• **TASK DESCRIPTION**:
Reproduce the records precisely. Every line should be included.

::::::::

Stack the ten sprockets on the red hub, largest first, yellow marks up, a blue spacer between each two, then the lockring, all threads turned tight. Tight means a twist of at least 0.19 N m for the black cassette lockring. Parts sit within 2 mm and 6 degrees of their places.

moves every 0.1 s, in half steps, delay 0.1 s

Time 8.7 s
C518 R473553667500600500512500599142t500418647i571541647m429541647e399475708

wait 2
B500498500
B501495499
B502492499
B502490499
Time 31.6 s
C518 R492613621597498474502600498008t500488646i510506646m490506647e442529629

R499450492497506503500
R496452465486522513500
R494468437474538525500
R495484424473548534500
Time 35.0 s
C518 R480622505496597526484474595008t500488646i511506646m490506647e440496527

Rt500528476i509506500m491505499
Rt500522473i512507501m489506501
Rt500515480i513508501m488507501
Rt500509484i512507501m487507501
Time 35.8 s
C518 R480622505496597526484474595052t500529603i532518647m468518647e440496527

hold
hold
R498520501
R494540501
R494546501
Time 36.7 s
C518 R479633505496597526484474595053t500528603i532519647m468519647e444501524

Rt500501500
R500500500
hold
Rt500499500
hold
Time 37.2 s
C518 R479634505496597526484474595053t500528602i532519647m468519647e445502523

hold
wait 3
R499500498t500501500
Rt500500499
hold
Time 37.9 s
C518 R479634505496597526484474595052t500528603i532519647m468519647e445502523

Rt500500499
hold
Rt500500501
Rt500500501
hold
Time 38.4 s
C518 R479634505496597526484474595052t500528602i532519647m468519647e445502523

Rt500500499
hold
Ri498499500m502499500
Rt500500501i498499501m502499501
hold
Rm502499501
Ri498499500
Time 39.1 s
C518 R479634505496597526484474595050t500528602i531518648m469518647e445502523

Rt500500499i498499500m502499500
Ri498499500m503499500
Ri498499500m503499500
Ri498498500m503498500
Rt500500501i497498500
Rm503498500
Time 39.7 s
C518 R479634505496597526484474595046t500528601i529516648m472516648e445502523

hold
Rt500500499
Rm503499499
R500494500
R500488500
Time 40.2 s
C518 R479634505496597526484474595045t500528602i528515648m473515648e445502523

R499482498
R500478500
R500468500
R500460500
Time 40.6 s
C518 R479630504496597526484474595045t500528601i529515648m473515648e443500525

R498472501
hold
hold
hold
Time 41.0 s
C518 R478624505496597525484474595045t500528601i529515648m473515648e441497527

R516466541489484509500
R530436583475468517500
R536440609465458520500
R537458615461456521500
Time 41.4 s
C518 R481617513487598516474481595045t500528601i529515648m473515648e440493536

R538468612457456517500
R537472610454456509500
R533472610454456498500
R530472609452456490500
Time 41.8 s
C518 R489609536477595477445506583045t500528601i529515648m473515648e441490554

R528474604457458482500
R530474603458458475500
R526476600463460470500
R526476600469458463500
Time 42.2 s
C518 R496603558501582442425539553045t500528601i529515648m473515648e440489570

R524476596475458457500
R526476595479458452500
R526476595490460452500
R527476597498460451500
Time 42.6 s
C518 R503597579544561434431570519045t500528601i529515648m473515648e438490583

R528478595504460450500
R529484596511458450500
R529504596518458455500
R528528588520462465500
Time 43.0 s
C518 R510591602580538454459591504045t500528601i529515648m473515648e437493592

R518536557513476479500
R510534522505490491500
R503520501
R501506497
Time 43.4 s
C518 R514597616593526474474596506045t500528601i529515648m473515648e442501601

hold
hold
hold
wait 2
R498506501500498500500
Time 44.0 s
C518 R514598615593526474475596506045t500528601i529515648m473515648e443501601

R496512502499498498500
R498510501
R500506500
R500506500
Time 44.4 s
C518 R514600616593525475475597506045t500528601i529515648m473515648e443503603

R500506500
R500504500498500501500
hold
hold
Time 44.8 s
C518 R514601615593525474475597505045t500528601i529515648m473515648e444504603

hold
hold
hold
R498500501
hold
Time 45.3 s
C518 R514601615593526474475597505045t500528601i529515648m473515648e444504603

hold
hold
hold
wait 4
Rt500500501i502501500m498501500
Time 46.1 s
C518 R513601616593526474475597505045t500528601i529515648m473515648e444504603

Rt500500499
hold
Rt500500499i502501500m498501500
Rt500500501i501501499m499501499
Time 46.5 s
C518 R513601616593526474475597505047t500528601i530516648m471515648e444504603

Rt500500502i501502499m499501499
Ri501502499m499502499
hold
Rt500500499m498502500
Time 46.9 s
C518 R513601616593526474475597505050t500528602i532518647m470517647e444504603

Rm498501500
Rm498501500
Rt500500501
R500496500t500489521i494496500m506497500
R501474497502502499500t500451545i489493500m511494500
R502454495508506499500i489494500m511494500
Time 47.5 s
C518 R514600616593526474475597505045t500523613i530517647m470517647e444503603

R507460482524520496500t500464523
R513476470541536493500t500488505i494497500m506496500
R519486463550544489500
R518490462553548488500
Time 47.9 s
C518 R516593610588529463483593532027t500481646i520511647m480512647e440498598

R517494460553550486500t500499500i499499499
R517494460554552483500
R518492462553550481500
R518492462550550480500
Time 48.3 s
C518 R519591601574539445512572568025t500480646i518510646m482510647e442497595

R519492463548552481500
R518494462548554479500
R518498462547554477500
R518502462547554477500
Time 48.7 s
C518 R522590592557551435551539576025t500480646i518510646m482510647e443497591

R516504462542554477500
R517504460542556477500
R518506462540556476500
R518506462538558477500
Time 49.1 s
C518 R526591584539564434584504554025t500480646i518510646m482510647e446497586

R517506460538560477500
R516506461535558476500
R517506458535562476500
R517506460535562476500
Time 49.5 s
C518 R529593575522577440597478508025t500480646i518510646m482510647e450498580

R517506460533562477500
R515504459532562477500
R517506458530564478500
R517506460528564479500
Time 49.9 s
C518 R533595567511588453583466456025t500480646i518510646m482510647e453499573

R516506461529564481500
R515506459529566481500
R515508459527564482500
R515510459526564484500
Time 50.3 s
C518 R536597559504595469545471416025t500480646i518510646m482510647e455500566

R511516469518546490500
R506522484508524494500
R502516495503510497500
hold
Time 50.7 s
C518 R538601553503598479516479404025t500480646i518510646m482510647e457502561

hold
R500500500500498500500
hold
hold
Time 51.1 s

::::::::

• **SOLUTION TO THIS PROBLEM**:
Stack the ten sprockets on the red hub, largest first, yellow marks up, a blue spacer between each two, then the lockring, all threads turned tight. Tight means a twist of at least 0.19 N m for the black cassette lockring. Parts sit within 2 mm and 6 degrees of their places.

moves every 0.1 s, in half steps, delay 0.1 s

Time 8.7 s
C518 R473553667500600500512500599142t500418647i571541647m429541647e399475708

wait 2
B500498500
B501495499
B502492499
B502490499
Time 31.6 s
C518 R492613621597498474502600498008t500488646i510506646m490506647e442529629

R499450492497506503500
R496452465486522513500
R494468437474538525500
R495484424473548534500
Time 35.0 s
C518 R480622505496597526484474595008t500488646i511506646m490506647e440496527

Rt500528476i509506500m491505499
Rt500522473i512507501m489506501
Rt500515480i513508501m488507501
Rt500509484i512507501m487507501
Time 35.8 s
C518 R480622505496597526484474595052t500529603i532518647m468518647e440496527

hold
hold
R498520501
R494540501
R494546501
Time 36.7 s
C518 R479633505496597526484474595053t500528603i532519647m468519647e444501524

Rt500501500
R500500500
hold
Rt500499500
hold
Time 37.2 s
C518 R479634505496597526484474595053t500528602i532519647m468519647e445502523

hold
wait 3
R499500498t500501500
Rt500500499
hold
Time 37.9 s
C518 R479634505496597526484474595052t500528603i532519647m468519647e445502523

Rt500500499
hold
Rt500500501
Rt500500501
hold
Time 38.4 s
C518 R479634505496597526484474595052t500528602i532519647m468519647e445502523

Rt500500499
hold
Ri498499500m502499500
Rt500500501i498499501m502499501
hold
Rm502499501
Ri498499500
Time 39.1 s
C518 R479634505496597526484474595050t500528602i531518648m469518647e445502523

Rt500500499i498499500m502499500
Ri498499500m503499500
Ri498499500m503499500
Ri498498500m503498500
Rt500500501i497498500
Rm503498500
Time 39.7 s
C518 R479634505496597526484474595046t500528601i529516648m472516648e445502523

hold
Rt500500499
Rm503499499
R500494500
R500488500
Time 40.2 s
C518 R479634505496597526484474595045t500528602i528515648m473515648e445502523

R499482498
R500478500
R500468500
R500460500
Time 40.6 s
C518 R479630504496597526484474595045t500528601i529515648m473515648e443500525

R498472501
hold
hold
hold
Time 41.0 s
C518 R478624505496597525484474595045t500528601i529515648m473515648e441497527

R516466541489484509500
R530436583475468517500
R536440609465458520500
R537458615461456521500
Time 41.4 s
C518 R481617513487598516474481595045t500528601i529515648m473515648e440493536

R538468612457456517500
R537472610454456509500
R533472610454456498500
R530472609452456490500
Time 41.8 s
C518 R489609536477595477445506583045t500528601i529515648m473515648e441490554

R528474604457458482500
R530474603458458475500
R526476600463460470500
R526476600469458463500
Time 42.2 s
C518 R496603558501582442425539553045t500528601i529515648m473515648e440489570

R524476596475458457500
R526476595479458452500
R526476595490460452500
R527476597498460451500
Time 42.6 s
C518 R503597579544561434431570519045t500528601i529515648m473515648e438490583

R528478595504460450500
R529484596511458450500
R529504596518458455500
R528528588520462465500
Time 43.0 s
C518 R510591602580538454459591504045t500528601i529515648m473515648e437493592

R518536557513476479500
R510534522505490491500
R503520501
R501506497
Time 43.4 s
C518 R514597616593526474474596506045t500528601i529515648m473515648e442501601

hold
hold
hold
wait 2
R498506501500498500500
Time 44.0 s
C518 R514598615593526474475596506045t500528601i529515648m473515648e443501601

R496512502499498498500
R498510501
R500506500
R500506500
Time 44.4 s
C518 R514600616593525475475597506045t500528601i529515648m473515648e443503603

R500506500
R500504500498500501500
hold
hold
Time 44.8 s
C518 R514601615593525474475597505045t500528601i529515648m473515648e444504603

hold
hold
hold
R498500501
hold
Time 45.3 s
C518 R514601615593526474475597505045t500528601i529515648m473515648e444504603

hold
hold
hold
wait 4
Rt500500501i502501500m498501500
Time 46.1 s
C518 R513601616593526474475597505045t500528601i529515648m473515648e444504603

Rt500500499
hold
Rt500500499i502501500m498501500
Rt500500501i501501499m499501499
Time 46.5 s
C518 R513601616593526474475597505047t500528601i530516648m471515648e444504603

Rt500500502i501502499m499501499
Ri501502499m499502499
hold
Rt500500499m498502500
Time 46.9 s
C518 R513601616593526474475597505050t500528602i532518647m470517647e444504603

Rm498501500
Rm498501500
Rt500500501
R500496500t500489521i494496500m506497500
R501474497502502499500t500451545i489493500m511494500
R502454495508506499500i489494500m511494500
Time 47.5 s
C518 R514600616593526474475597505045t500523613i530517647m470517647e444503603

R507460482524520496500t500464523
R513476470541536493500t500488505i494497500m506496500
R519486463550544489500
R518490462553548488500
Time 47.9 s
C518 R516593610588529463483593532027t500481646i520511647m480512647e440498598

R517494460553550486500t500499500i499499499
R517494460554552483500
R518492462553550481500
R518492462550550480500
Time 48.3 s
C518 R519591601574539445512572568025t500480646i518510646m482510647e442497595

R519492463548552481500
R518494462548554479500
R518498462547554477500
R518502462547554477500
Time 48.7 s
C518 R522590592557551435551539576025t500480646i518510646m482510647e443497591

R516504462542554477500
R517504460542556477500
R518506462540556476500
R518506462538558477500
Time 49.1 s
C518 R526591584539564434584504554025t500480646i518510646m482510647e446497586

R517506460538560477500
R516506461535558476500
R517506458535562476500
R517506460535562476500
Time 49.5 s
C518 R529593575522577440597478508025t500480646i518510646m482510647e450498580

R517506460533562477500
R515504459532562477500
R517506458530564478500
R517506460528564479500
Time 49.9 s
C518 R533595567511588453583466456025t500480646i518510646m482510647e453499573

R516506461529564481500
R515506459529566481500
R515508459527564482500
R515510459526564484500
Time 50.3 s
C518 R536597559504595469545471416025t500480646i518510646m482510647e455500566

R511516469518546490500
R506522484508524494500
R502516495503510497500
hold
Time 50.7 s
C518 R538601553503598479516479404025t500480646i518510646m482510647e457502561

hold
R500500500500498500500
hold
hold
Time 51.1 s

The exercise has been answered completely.